Vehmgerichte und Hexenprozesse in Deutschland/Dritter Abschnitt. Wasserprobe und Nadelprobe
Wenn nun solche „Anzeigen“ gegen eine Person vorlagen, so konnte gegen sie auf Folter erkannt werden. Häufig aber unterzog man sie vorher noch der „Wasserprobe“. Sie wurde entkleidet, darauf kreuzweis gebunden, so daß die rechte Hand an die große Zehe des linken Fußes und die linke Hand an die große Zehe des rechten Fußes fest geknüpft war und sie sich nicht rühren konnte. Darauf ließ sie der Henker an einem Seile in einen Fluß oder Teich dreimal hinab. Welche nun in solcher Positur oben schwammen, die wurden für Hexen gehalten und von dem Wasser, wenn sie nicht durch freiwilliges Bekenntnis zuvorkamen, an die Tortur gebracht.
[137] Diese Wasserprobe stützte man bald auf die Meinung: daß den Hexen vom Teufel eine spezifische Leichtigkeit des Körpers verliehen sei, welche sie nicht untersinken lasse, bald auf den Satz: das Wasser nehme die nicht in seinen Schoß auf, welche das Taufwasser – bei der Lossagung vom christlichen Glauben – von sich geschüttelt hätten.

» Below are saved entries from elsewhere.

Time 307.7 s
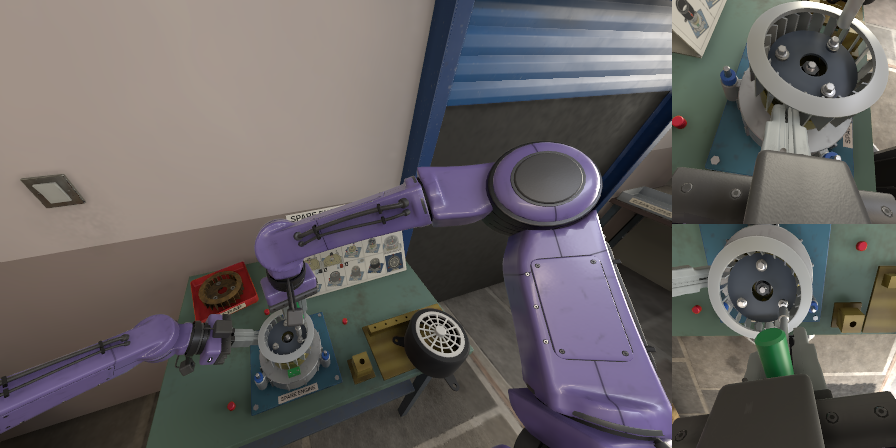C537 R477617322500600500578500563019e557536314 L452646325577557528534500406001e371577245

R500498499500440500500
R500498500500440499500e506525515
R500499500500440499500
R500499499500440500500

Oft aber wurde erhoben, wie der Henker boshafterweise die Unglückliche in der Art an seinem Seil über dem Wasser gehalten hatte, daß sie nicht sinken konnte. Und die medizinische und philosophische Fakultät zu Leiden gab ihr Gutachten schon unter dem 9. Januar 1594 dahin ab, daß die Wasserprobe in keiner Weise als Beweismittel gelten könne; denn, daß die angeblichen Hexen so oft auf dem Wasser schwämmen, erkläre sich aus der Art, wie sie kreuzweise gebunden ins Wasser gesenkt würden, indem sie auf dasselbe mit dem Rücken wie kleine Schiffchen zu liegen kämen.
Gleichwohl brachte man dies „Hexenbad“ mit Vorliebe fortwährend, oft vor Hunderten von Zuschauern, gegen halbwegs Verdächtige in Anwendung.
Bürgermeister und Schöffen der Stadt Herford ließen (1627-31) eines Morgens über [138] 30 Weiber, welche der Zauberei bezichtigt worden, aus ihren Betten aufs Rathaus holen, wo ihnen die Wasserprobe angekündigt wurde. Sofort wurden sie vom Nachrichter gebunden aufs Wasser geworfen und, da sie oben schwammen, festgenommen und auf die Tortur gebracht. Nachdem man durch Pein und Martern Bekenntnisse erlangt, wurden sie sämtlich vor das peinliche Halsgericht gestellt, zum Feuertode verurteilt und verbrannt.
Eine andre Probe, die in der Regel mit der Verdächtigen vorgenommen wurde, ehe man zu Anwendung der Folter schritt, mitunter auch, wenn sie auf der Folter standhaft geblieben war, hieß die Nadelprobe oder das Aufsuchen eines Hexenzeichens am Körper der Angeschuldigten.
Man glaubte nämlich, am Körper einer wirklichen Hexe gebe es Stellen, welche gefühllos seien und kein Blut enthalten, so daß, wenn mit einer Nadel hineingestochen werde, die Hexe es nicht fühle und kein Blut fließe. Die Angeschuldigte wurde daher dem Henker übergeben, welcher an ihrem ganzen Körper nach einem solchen Hexenstigma sucht und mit der Nadel in jede ihm auffallende Stelle (Muttermale, Leberflecken, Narben u. drgl.) sticht, um zu erproben, [139] ob Blut fließe. Dabei kam es häufig vor, daß der Untersuchende boshafterweise statt mit der Spitze, mit dem Knopf der Nadel auf die Stelle drückte und nun diese für ein Hexenzeichen erklärt wurde; oder daß er sich nur stellte, als ob er steche, und darauf rief, er habe das Zeichen gefunden, die Stelle sei unempfindlich und es fließe kein Blut.
Nun war es über allen Zweifel erhaben, daß dieses Malzeichen der Angeklagten vom Teufel aufgedrückt worden sei, als Besiegelung des mit ihm eingegangenen Bündnisses, daß sie also wirklich eine Hexe sein müsse. Daraufhin mußte gefoltert werden, bis sie sich zum Geständnis aller für den Untersuchungsrichter vornherein unzweifelhaften Thaten herbeiließ.
Häufig wurde der Prozeß schon mit dem Aufsuchen des Hexenzeichens eröffnet. Auf bloßes „Besagen“ oder irgend einen andern Verdachtsgrund hin wurden Frauen und Mädchen festgenommen und vom Scharfrichter auf das Hexenmal in der angegebnen Weise untersucht.